Del 1 al 21 de junio se aisló, tuvo síntomas leves, fueron dos días de escalofríos y un poco de diarrea. “Es mentira que uno no sienta miedo, pero por mis síntomas me di cuenta que no era tan grave. El aislamiento fue para no contagiar, claro que siempre volvía el miedo a que la cosa empeore, de que pueda necesitar un respirador, pero el malestar me duró poco, luego estuve prácticamente sano”. El aislamiento fue duro por no poder tocar ni besar a los suyos.

Los médicos tienen su última voluntad por escrito

“Pese a que a mí ya me ha dado, hay una probabilidad mínima de que me vuelva a infectar y que sea peor y no la cuente. Es bueno tener todo listo. Yo pensé que era el único, pero charlando con mis colegas, muchos ya lo han hablado: dónde quieren que lo internen, qué pasará si se mueren… todas esas cosas, a mis 41 años, nunca me planteé que las tenía que planificar, pero tomando en cuenta las circunstancias, es mejor hacerlo”.

Lo mejor y lo peor

“La peor forma de morir es por falta de aire, la persona se fatiga, verla es desesperante.
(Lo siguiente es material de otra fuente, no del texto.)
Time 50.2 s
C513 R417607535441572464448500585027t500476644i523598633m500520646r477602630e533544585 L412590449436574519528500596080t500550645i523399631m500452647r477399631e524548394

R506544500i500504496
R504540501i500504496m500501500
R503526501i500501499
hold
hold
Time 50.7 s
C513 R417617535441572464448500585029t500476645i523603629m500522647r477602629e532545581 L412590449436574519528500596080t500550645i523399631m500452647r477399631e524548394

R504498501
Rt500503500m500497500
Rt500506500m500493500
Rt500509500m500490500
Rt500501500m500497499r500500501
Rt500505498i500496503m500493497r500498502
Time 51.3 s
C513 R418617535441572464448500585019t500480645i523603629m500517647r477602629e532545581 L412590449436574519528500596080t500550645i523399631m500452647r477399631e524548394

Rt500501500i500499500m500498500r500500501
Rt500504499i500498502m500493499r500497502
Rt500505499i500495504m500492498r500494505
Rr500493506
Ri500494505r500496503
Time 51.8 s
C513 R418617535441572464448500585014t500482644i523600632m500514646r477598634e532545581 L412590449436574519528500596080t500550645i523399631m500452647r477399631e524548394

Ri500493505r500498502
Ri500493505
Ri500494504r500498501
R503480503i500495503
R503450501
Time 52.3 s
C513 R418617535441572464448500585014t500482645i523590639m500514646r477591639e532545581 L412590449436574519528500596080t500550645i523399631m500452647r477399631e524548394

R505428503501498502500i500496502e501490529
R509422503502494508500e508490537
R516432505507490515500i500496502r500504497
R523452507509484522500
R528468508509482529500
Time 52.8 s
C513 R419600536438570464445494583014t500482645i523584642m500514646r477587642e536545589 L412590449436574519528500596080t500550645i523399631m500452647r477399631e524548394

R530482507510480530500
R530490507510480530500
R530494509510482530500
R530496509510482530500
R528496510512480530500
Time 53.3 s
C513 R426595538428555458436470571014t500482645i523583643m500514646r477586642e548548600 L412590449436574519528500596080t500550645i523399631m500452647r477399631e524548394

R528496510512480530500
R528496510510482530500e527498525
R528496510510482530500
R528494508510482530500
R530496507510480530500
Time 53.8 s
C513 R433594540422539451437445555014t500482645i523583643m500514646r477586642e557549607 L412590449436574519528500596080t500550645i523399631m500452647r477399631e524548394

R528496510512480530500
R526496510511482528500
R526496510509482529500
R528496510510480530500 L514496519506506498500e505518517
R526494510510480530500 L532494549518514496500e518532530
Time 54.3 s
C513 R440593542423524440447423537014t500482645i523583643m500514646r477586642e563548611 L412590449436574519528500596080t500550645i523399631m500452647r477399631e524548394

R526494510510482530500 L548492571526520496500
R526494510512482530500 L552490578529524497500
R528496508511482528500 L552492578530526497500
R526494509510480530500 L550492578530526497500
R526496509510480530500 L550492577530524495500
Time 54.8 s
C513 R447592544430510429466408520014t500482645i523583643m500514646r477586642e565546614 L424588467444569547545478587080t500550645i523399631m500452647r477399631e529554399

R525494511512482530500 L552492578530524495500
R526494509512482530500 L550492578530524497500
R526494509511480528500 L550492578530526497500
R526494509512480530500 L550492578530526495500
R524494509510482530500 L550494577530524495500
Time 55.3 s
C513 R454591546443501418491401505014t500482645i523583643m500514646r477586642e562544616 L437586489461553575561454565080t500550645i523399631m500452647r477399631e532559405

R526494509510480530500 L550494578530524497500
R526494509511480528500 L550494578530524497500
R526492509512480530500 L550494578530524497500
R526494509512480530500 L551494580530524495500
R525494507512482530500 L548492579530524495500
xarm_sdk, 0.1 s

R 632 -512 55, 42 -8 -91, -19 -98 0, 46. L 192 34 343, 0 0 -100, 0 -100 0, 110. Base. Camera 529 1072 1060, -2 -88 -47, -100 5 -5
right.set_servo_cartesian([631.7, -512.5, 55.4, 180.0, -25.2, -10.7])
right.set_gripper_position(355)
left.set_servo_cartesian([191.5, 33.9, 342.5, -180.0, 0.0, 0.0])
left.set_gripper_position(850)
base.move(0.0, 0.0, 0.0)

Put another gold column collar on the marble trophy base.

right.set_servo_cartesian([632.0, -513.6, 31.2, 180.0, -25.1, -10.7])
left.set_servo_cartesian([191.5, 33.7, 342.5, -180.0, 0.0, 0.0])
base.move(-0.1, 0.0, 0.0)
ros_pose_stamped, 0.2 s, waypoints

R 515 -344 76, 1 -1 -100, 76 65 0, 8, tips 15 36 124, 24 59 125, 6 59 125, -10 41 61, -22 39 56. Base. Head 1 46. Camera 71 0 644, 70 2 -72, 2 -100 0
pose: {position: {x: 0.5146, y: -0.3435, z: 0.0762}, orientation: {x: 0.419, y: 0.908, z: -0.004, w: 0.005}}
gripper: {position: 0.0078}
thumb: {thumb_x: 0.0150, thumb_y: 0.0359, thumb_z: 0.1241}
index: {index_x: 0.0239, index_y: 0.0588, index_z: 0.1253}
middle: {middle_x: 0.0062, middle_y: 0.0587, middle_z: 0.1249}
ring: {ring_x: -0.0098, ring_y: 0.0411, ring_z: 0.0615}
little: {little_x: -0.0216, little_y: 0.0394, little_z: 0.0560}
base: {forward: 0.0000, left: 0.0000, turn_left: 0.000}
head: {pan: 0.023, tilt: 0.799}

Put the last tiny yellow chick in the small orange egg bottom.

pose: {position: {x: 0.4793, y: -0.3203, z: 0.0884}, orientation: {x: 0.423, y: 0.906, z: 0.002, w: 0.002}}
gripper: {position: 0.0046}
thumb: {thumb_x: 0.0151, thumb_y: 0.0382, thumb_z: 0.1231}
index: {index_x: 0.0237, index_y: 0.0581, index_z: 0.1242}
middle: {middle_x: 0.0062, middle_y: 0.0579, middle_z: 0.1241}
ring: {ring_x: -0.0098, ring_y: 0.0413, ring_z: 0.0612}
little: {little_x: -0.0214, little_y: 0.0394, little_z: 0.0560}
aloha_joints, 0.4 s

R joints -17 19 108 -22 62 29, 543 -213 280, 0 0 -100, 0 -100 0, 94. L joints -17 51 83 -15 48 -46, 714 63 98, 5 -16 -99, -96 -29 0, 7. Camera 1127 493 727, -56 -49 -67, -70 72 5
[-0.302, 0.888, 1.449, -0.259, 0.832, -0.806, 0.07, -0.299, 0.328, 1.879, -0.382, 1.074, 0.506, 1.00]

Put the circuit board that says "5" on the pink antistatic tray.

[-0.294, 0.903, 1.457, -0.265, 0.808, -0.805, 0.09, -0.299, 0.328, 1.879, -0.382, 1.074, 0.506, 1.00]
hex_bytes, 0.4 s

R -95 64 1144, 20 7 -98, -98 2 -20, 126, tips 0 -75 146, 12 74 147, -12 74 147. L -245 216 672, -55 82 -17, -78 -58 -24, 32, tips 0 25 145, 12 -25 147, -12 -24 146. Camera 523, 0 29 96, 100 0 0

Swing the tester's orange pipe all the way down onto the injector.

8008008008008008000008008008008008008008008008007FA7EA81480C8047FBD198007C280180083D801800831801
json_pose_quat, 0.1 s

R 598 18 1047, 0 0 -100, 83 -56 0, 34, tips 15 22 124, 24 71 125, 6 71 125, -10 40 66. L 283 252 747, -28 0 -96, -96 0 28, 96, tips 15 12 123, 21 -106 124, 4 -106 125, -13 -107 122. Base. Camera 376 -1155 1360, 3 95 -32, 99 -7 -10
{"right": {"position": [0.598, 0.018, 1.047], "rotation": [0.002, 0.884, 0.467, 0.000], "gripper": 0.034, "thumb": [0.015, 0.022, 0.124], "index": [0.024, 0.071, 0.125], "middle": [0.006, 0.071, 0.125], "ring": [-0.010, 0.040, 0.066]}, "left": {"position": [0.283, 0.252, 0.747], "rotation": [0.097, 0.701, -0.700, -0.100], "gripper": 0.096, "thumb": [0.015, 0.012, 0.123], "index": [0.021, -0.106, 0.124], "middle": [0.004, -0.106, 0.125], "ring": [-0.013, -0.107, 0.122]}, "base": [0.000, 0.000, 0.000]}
Al principio de la pandemia cuando no había respiradores había que hacer malabares… he visto caras de terror al intentar respirar, eso ha sido lo peor para mí, es lo que más me ha marcado de esta pandemia, el ver luchar por una bocanada más de aire”.

El equilibrio para no perder la cordura ha sido poder dar de alta a un paciente después de haber estado conectado a la máquina. Esa es la mejor parte, “yo le aseguro que a los médicos que le aplauden a ese paciente, se les caen las lágrimas…”.

Selum se considera una persona fuerte, entre comillas, pero estos cuatro meses han puesto a prueba sus 16 años en el ejercicio de la profesión. Porque Selum, al igual que todos los mandiles blancos, antes de ser doctor, es un ser humano, no una máquina.